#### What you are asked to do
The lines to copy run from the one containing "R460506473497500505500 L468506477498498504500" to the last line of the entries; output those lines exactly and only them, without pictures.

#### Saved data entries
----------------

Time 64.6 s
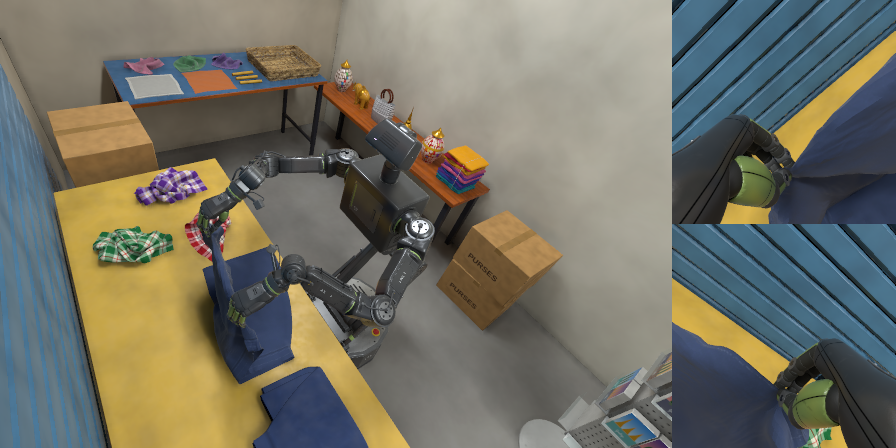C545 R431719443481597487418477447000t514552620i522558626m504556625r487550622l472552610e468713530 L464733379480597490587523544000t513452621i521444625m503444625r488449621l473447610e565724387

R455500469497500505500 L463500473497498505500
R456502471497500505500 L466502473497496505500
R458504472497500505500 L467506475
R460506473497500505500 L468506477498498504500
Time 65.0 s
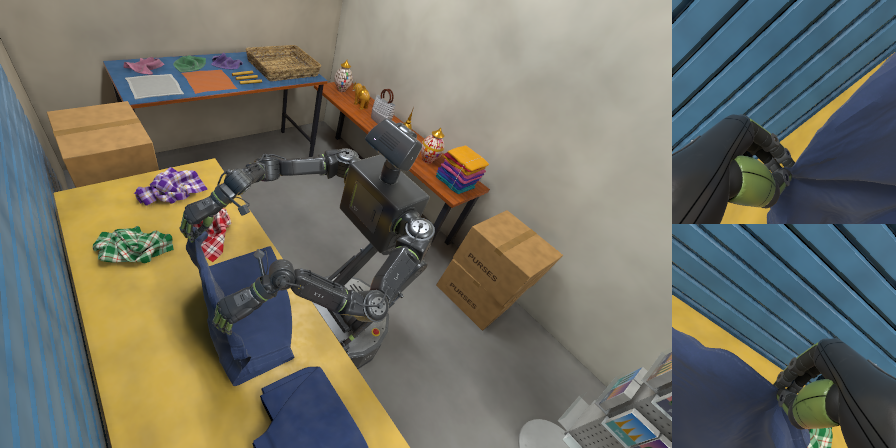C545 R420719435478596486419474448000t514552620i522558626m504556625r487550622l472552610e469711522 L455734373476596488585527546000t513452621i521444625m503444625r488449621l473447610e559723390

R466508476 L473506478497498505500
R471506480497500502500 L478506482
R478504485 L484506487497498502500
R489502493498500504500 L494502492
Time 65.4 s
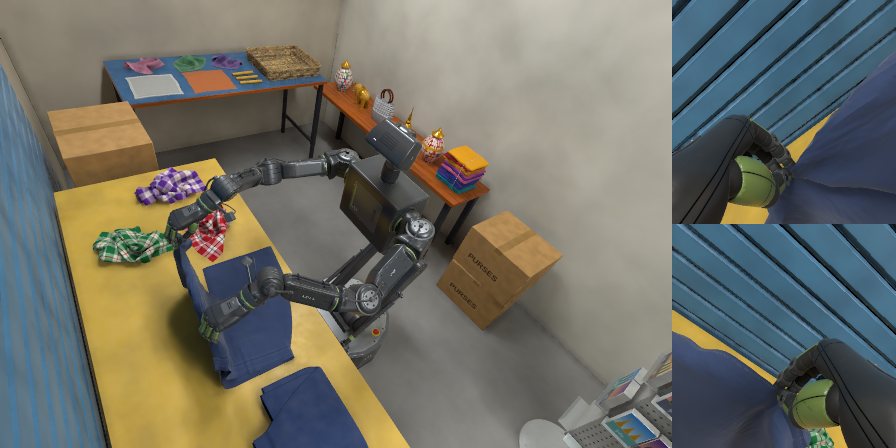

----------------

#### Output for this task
R460506473497500505500 L468506477498498504500
Time 65.0 s
C545 R420719435478596486419474448000t514552620i522558626m504556625r487550622l472552610e469711522 L455734373476596488585527546000t513452621i521444625m503444625r488449621l473447610e559723390

R466508476 L473506478497498505500
R471506480497500502500 L478506482
R478504485 L484506487497498502500
R489502493498500504500 L494502492
Time 65.4 s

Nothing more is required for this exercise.